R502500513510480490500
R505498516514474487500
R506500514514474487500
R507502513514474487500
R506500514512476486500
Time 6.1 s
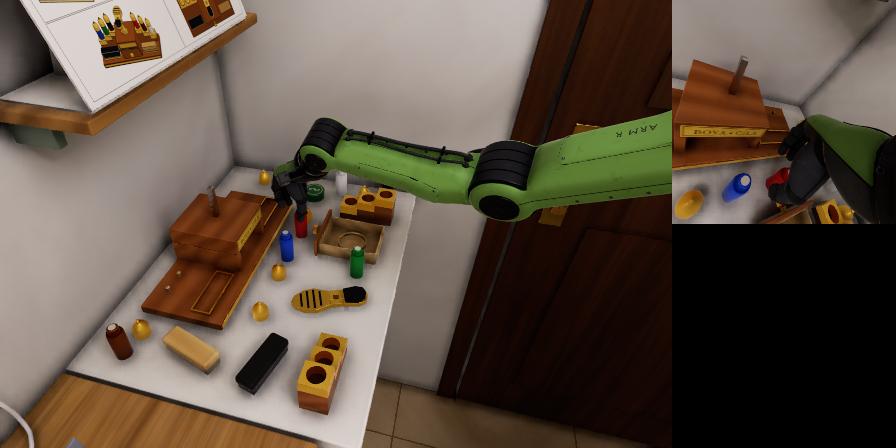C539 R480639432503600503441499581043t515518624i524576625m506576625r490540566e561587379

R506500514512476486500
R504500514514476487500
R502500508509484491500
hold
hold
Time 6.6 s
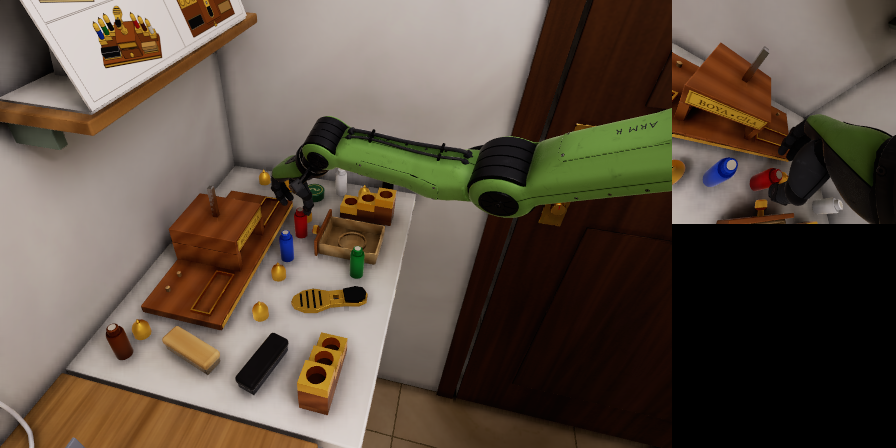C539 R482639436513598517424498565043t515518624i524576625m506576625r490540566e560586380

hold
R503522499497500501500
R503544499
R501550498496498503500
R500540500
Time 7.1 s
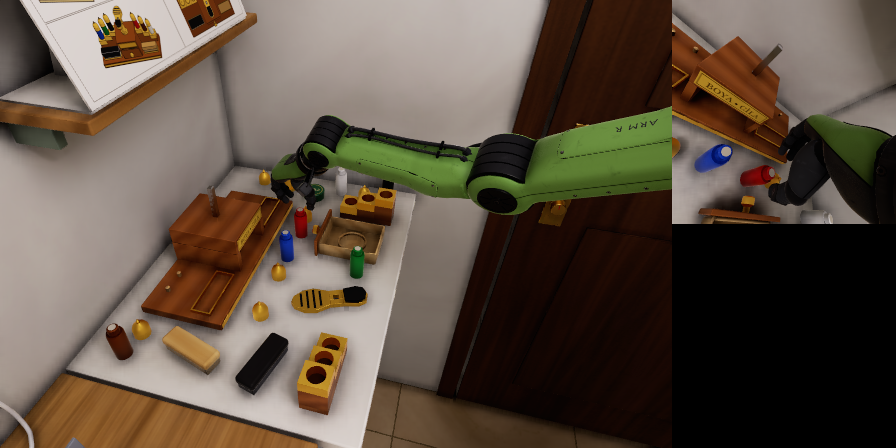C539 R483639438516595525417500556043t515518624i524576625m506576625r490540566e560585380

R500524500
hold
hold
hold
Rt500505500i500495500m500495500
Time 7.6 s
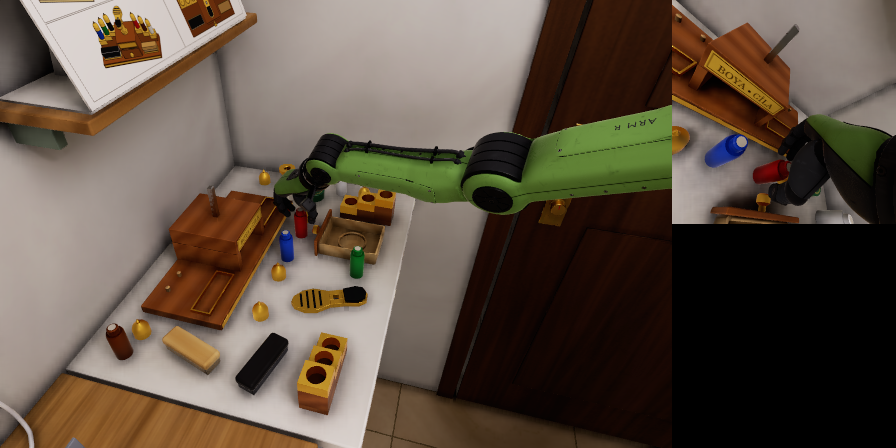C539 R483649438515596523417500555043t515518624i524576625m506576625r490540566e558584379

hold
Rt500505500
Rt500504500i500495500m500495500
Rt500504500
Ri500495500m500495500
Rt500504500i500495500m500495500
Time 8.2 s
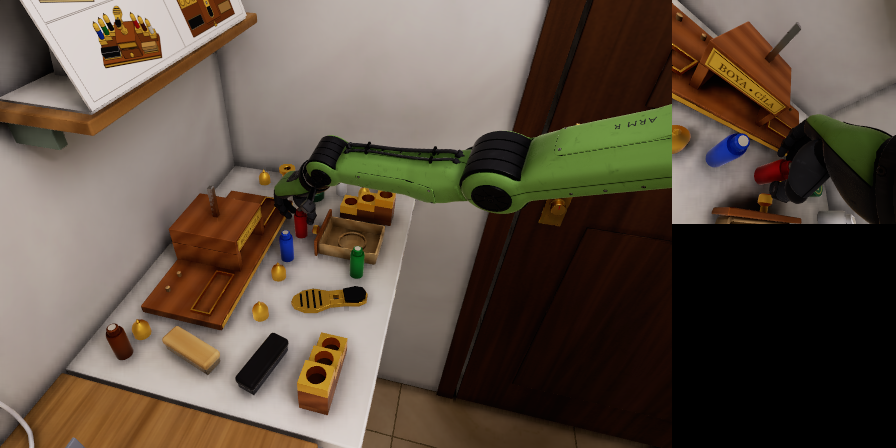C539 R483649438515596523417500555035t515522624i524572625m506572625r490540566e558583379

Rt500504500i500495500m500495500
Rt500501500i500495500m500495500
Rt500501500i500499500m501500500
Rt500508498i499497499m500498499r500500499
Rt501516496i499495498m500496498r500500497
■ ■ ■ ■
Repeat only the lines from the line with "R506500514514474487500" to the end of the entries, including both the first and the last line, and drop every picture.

R506500514514474487500
R507502513514474487500
R506500514512476486500
Time 6.1 s
C539 R480639432503600503441499581043t515518624i524576625m506576625r490540566e561587379

R506500514512476486500
R504500514514476487500
R502500508509484491500
hold
hold
Time 6.6 s
C539 R482639436513598517424498565043t515518624i524576625m506576625r490540566e560586380

hold
R503522499497500501500
R503544499
R501550498496498503500
R500540500
Time 7.1 s
C539 R483639438516595525417500556043t515518624i524576625m506576625r490540566e560585380

R500524500
hold
hold
hold
Rt500505500i500495500m500495500
Time 7.6 s
C539 R483649438515596523417500555043t515518624i524576625m506576625r490540566e558584379

hold
Rt500505500
Rt500504500i500495500m500495500
Rt500504500
Ri500495500m500495500
Rt500504500i500495500m500495500
Time 8.2 s
C539 R483649438515596523417500555035t515522624i524572625m506572625r490540566e558583379

Rt500504500i500495500m500495500
Rt500501500i500495500m500495500
Rt500501500i500499500m501500500
Rt500508498i499497499m500498499r500500499
Rt501516496i499495498m500496498r500500497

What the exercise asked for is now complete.